Mais n’ayons crainte, ses adieux au public dureront au moins aussi longtemps que ceux de Maurice Chevalier, et les rappels enthousiastes qui ne manqueront pas de saluer ses diverses prestations feront un bien fou à son moral de jeune vieillard.

Villiers, seul en son château

Bien plus triste est l’histoire de Philippe de Villiers qui vient de se faire proprement éjecter d’un terroir dont il fit la conquête politique[1. Contrairement à une idée largement répandue, mais fausse, la famille de Villiers n’est pas originaire de Vendée, mais de la Manche, en Normandie.] au début des années 1980. Quelque soit le jugement que l’on porte sur ses orientations politiques, le récit de la «  chute de la maison Villiers », que nous narre avec autant de talent que de cruauté Mathieu Deslandes dans le JDD est de nature à provoquer la compassion des sans-cœur que nous sommes. Cet aristocrate vieille France vient de voir étaler sur la place publique de sales petits secrets de famille, où l’un de ses fils accuse son frère aîné de viols répétés. Après avoir vaincu un cancer de l’œil, il se retrouve seul en son château, son épouse l’ayant quitté, lasse de trop d’infidélités. Ses obligés et ses valets le trahissent les uns après les autres avant de se partager son fief en une sinistre bacchanale. Le destin de Villiers est digne d’une pièce de Shakespeare où le sang gicle sur les murs alors que le souverain, abandonné de tous, tente de conjurer la fatalité qui l’accable. Il y a là matière à nourrir un nouveau spectacle au Puy du Fou, entreprise à laquelle, dit-on, il entend consacrer prioritairement le reste de son existence.

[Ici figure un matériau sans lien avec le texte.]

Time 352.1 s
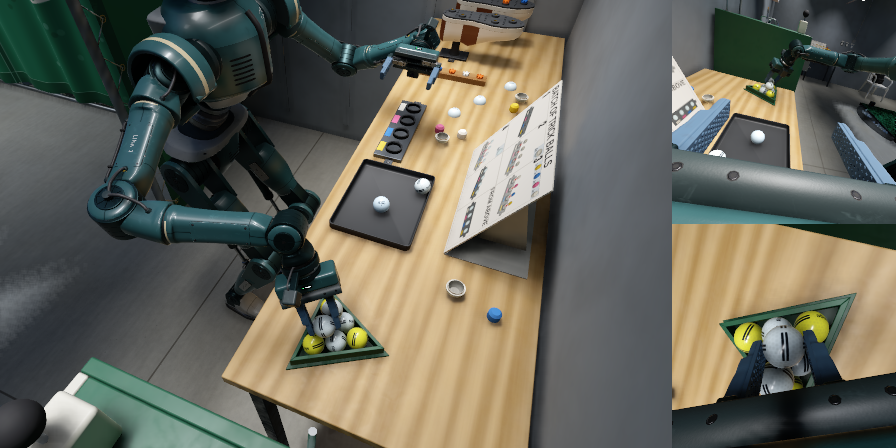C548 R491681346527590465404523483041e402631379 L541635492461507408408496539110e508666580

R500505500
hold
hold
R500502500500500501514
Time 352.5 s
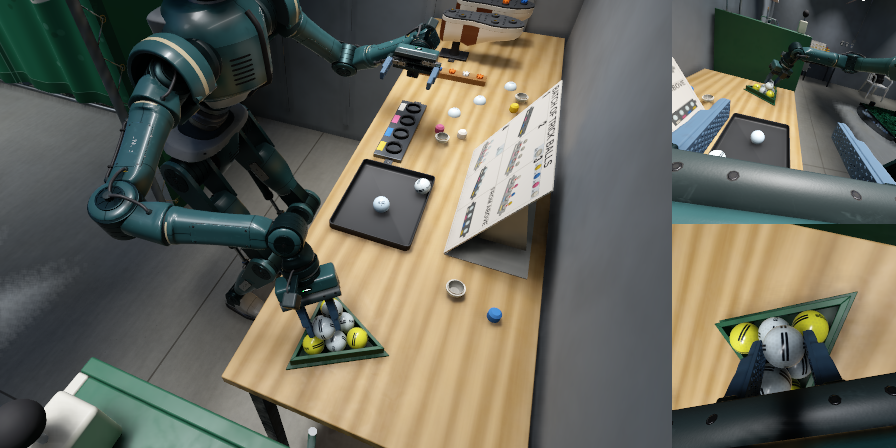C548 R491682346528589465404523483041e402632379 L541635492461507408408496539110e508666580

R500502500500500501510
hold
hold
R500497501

Aussi éloignés qu’ils puissent être l’un de l’autre par leurs origines et leur orientation, Cohn-Bendit et de Villiers ont en commun ce petit grain de génie, ou de folie, qui transforme un homme politique banal en personnage de roman, sinon d’Histoire. On rêve d’une pièce de théâtre où, dans le style de ce que firent naguère Claude Rich (Fouché) et Claude Brasseur (Talleyrand) dans Le souper, ils nous referaient le match de trente ans de politique française. Ils sont assez cabots pour en accepter le défi.